Hoje vamos começar falando da presença e atuação de Anna Taylor-Joy, bem como o uso da imagem da mesma.
Só a presença de uma atriz atraente e com um nome em voga no mundo da moda chama a atenção por entrar na lista de personagens adaptadas de livros descritas como mais ou menos em termos de beleza, mas que ficaram bonitas nas telas. Isso pode ocorrer tanto pelo aspecto da popularidade da atriz quanto pelo fato que a produção masculina não iria querer que seu público passasse horas olhando uma mulher de rasa beleza. Sim. Eu sei. É errado e é machista. Mas é disso que falo quando digo que a série tem as suas parcelas de culpa.
Pelo menos a atriz mandou bem na atuação. Beth é uma personagem com Transtorno de Estresse Pós-Traumático (TEPT) pela morte da mãe biológica e demonstra poucas emoções no decorrer da obra, se soltando só um pouco mais no final ao admitir sentimentos e ver que está perdendo pessoas importantes, como a sua mãe adotiva ou o zelador que lhe ensinou a jogar xadrez. E entre a infância e vida adulta, Beth se rende a vícios que vão de calmantes ao álcool.
O que não ficou legal é a forma como Beth é explorada na minissérie. Algumas enxadristas comentam que os poucos descasos que ela passou são moleza ao que uma enxadrista enfrenta até hoje. E o jeito insensível dela (por conta do TEPT) fez parecer que é fácil lidar com isso. E não. Não é fácil lidar com discriminação. Tal romantização cria a ideia que se Beth Harmon conseguiu vencer, qualquer garota consegue. E as coisas não são bem assim.
E por falar em romantização, o que não sobra é romantização do uso de drogas, do “gênio drogado”, do conceito da mulher que não pode se realizar amorosamente porque a profissão está acima de tudo, etc.
Como retratar uma mulher se acabando nas drogas? De calcinha e camiseta dando vários “ass shots” nela. Valeu, equipe de produção. Ajudaram pacas...
E sobre os outros atores e função dos mesmos, o que podemos dizer?
Primeiro temos uma covardia com Moses Ingram no papel de Jolene, a amiga de Beth no orfanato e que mais para frente a ajudou a se recuperar do vício em álcool e se reestabelecer. A série mal tem pessoas negras e o que mais tem tempo de tela só tem como função auxiliar a protagonista branca? Subverteram o conceito, mas praticamente Jolene é a “mãe negra” de Beth.

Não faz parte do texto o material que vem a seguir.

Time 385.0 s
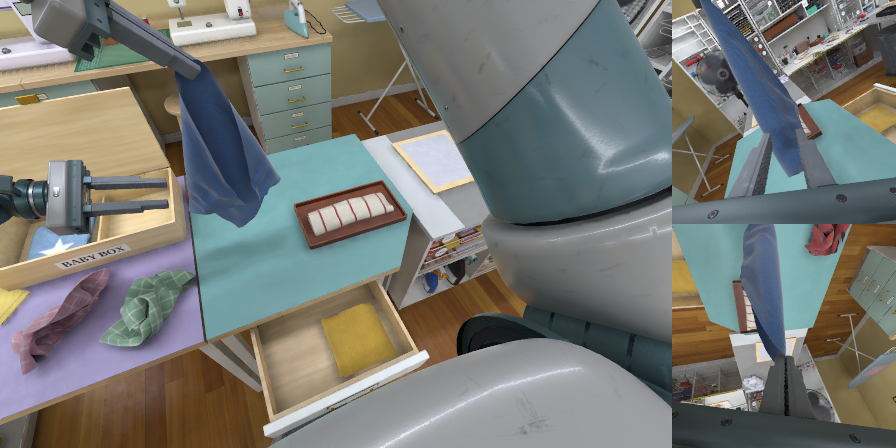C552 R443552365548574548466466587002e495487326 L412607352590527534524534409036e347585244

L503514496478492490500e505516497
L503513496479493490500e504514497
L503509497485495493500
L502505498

Se a minissérie fez sucesso, imaginem como seria se Moses Ingram ficasse com o papel principal...
Depois temos Marie Heller como a mãe adotiva de Beth. A meu ver, uma personagem muito interessante por mostrar como era a vida de uma mulher naquele tempo (totalmente servil ao marido) e que, infelizmente, só foi reencontrar prazer em viver um pouco antes de morrer.
E em seguida, temos um ou outro ator ou personagem que mereceu destaque: Marcin Dorociński fazendo o papel do típico russo frio e calculista, porém respeitoso (inspiração em Boris Spassky, talvez?); Thomas Brodie-Sangster que até tentou fazer o papel de descolado e cheio de estilo, mas não deixa de parecer uma criança de 12 anos tentando se passar por um adulto; Jacob Fortune que até convence como galã (pudera! Em meio a tantos caras feios, até eu seria o Michael B. Jordan!) e Harry Melling como Harry Beltik, o mais próximo de um namorado que Beth teve (porque Beth não pode ser realizada na vida amorosa e na profissional tanto pelo TEPT quanto pelo tropo que ela representa na narrativa).

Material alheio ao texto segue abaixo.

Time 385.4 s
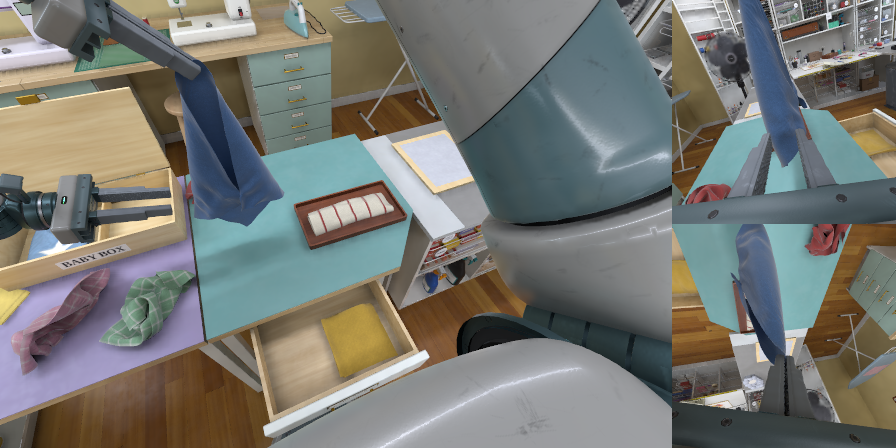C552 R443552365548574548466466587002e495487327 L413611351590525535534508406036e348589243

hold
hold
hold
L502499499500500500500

Eis que o russo frio, mas educado, enfrenta a norte-americana tida como genial e problemática durante a Guerra Fria: qualquer semelhança com Fischer x Spassky é mera coincidência.
A comunidade enxadrista brasileira tratou a série como algo mais incentivador e instrutivo no xadrez do que a CBX (Confederação Brasileira de Xadrez, órgão máximo da instituição em território nacional) fez nos últimos anos e eu não só acho isso uma síndrome de vira-lata como também penso que isso for verdade, o filme “O Último Samurai” consegue promover e fomentar mais a esgrima japonesa que a CBK (Confederação Brasileira de Kendô) foi capaz de fazer. E sem contar que “O Gambito da Rainha” não é nem um pouco didático. Eu esperava ver jogadas na tela como temos os SMS de “Sherlock” expostos ou pelo menos um episódio de Beth aprendendo ou instruindo alguém tal qual temos em “Sangatsu no Lion”, que pelo menos ensina uma parte do que é o shogi. E infelizmente, nada disso aparece na minissérie.
O que não quer dizer que a minissérie seja de um todo ruim. Com atores aprendendo a jogar e consultoria do ex-campeão mundial Garry Kasparov, as movimentações ficaram bem naturais e a edição preferiu não mostrar as horas que se leva para jogar uma partida, preferindo focar em partidas rápidas.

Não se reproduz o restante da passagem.